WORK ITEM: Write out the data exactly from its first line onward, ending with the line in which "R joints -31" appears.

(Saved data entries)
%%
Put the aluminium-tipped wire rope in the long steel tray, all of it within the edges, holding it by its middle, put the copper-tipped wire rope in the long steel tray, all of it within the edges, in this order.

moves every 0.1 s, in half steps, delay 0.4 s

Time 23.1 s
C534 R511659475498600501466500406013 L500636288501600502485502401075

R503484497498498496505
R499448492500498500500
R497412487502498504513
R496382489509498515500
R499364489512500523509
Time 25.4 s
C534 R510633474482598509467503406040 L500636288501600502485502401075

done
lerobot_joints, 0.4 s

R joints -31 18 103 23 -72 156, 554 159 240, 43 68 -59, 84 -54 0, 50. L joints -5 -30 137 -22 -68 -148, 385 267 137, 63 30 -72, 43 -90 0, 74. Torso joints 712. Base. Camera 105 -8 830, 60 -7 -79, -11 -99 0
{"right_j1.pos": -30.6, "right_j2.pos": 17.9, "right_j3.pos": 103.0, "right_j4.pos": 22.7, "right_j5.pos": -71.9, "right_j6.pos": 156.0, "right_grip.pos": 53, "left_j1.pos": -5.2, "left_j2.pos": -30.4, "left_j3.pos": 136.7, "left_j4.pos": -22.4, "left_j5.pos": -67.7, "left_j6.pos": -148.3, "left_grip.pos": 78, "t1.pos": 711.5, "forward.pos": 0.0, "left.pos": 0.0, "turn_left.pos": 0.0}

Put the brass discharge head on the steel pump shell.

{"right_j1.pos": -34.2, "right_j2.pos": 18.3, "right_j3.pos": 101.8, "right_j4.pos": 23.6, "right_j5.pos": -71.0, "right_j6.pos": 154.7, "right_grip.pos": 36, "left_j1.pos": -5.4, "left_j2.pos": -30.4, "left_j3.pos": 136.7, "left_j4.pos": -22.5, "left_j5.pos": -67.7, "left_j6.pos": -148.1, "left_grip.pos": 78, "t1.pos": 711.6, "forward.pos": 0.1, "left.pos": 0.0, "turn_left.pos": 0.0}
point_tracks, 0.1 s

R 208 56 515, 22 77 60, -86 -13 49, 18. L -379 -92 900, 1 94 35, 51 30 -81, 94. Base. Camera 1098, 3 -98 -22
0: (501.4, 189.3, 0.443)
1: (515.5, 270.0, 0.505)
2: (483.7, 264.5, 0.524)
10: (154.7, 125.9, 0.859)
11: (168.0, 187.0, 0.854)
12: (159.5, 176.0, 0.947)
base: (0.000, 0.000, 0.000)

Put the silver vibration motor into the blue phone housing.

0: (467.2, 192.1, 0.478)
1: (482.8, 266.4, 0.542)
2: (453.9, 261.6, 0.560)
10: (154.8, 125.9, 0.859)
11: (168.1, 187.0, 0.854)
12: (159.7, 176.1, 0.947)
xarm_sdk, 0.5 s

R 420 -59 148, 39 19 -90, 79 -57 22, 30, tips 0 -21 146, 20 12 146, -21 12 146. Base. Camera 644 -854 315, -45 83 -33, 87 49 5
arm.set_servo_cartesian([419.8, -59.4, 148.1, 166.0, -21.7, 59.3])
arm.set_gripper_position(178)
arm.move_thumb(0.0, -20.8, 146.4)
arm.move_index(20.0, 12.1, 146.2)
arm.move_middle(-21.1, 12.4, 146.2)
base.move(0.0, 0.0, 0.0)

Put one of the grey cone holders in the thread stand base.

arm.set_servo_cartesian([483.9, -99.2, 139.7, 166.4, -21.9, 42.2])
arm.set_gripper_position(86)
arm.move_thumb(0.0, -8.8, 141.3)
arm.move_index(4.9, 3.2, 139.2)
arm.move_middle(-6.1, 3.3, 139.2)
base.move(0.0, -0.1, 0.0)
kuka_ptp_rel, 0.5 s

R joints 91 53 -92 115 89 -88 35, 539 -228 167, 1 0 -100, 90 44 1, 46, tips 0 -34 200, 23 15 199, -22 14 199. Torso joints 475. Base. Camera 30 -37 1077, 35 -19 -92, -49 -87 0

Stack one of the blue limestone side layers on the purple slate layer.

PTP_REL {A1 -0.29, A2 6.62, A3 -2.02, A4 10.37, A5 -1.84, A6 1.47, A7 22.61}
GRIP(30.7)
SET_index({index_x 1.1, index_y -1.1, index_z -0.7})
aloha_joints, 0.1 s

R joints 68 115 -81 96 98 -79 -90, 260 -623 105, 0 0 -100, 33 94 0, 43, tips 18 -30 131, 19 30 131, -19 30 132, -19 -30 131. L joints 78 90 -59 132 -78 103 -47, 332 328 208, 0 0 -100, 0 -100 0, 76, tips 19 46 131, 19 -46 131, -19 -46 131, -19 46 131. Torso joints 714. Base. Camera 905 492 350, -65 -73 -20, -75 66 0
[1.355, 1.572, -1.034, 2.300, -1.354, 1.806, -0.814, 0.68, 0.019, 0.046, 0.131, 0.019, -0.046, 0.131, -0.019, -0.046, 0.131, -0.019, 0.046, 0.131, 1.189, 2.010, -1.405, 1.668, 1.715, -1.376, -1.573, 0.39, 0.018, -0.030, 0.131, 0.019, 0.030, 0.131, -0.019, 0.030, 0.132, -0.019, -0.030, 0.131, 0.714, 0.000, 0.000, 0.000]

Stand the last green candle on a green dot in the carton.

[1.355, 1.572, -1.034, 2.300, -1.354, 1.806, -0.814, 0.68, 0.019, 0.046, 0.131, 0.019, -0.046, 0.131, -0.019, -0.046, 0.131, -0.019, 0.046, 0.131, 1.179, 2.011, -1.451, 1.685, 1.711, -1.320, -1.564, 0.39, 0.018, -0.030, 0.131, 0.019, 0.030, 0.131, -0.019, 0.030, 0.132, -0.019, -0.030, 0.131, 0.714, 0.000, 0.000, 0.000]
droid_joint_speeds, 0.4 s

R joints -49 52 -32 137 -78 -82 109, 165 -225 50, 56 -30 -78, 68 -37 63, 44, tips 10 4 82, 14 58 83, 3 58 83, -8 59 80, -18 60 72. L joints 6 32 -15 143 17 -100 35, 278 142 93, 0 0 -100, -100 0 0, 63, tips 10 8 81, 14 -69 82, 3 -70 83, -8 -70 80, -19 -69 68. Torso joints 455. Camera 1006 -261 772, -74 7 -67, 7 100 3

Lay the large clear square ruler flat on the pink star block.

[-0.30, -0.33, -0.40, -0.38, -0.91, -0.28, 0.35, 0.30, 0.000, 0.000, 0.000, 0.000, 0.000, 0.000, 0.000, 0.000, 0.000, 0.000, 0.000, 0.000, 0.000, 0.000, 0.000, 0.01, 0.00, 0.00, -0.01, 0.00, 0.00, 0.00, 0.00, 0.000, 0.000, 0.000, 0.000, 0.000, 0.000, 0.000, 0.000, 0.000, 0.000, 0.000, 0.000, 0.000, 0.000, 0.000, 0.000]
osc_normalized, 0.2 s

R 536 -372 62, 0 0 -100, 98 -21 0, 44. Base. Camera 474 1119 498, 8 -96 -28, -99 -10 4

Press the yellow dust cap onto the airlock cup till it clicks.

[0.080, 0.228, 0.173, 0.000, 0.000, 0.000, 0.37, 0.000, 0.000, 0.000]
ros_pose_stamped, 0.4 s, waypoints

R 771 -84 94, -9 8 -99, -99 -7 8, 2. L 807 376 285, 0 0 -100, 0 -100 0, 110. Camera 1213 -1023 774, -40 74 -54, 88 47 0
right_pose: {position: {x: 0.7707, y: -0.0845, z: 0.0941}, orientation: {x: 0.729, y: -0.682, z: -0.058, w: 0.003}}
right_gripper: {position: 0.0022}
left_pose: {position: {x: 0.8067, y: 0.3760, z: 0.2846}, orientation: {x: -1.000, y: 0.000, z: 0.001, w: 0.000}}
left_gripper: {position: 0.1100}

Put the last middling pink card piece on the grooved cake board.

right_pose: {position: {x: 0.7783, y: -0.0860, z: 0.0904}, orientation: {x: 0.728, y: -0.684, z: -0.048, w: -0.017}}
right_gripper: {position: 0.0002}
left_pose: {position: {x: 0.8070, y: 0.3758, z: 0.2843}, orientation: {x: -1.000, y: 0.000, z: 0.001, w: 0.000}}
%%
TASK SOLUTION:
Put the aluminium-tipped wire rope in the long steel tray, all of it within the edges, holding it by its middle, put the copper-tipped wire rope in the long steel tray, all of it within the edges, in this order.

moves every 0.1 s, in half steps, delay 0.4 s

Time 23.1 s
C534 R511659475498600501466500406013 L500636288501600502485502401075

R503484497498498496505
R499448492500498500500
R497412487502498504513
R496382489509498515500
R499364489512500523509
Time 25.4 s
C534 R510633474482598509467503406040 L500636288501600502485502401075

done
lerobot_joints, 0.4 s

R joints -31 18 103 23 -72 156, 554 159 240, 43 68 -59, 84 -54 0, 50. L joints -5 -30 137 -22 -68 -148, 385 267 137, 63 30 -72, 43 -90 0, 74. Torso joints 712. Base. Camera 105 -8 830, 60 -7 -79, -11 -99 0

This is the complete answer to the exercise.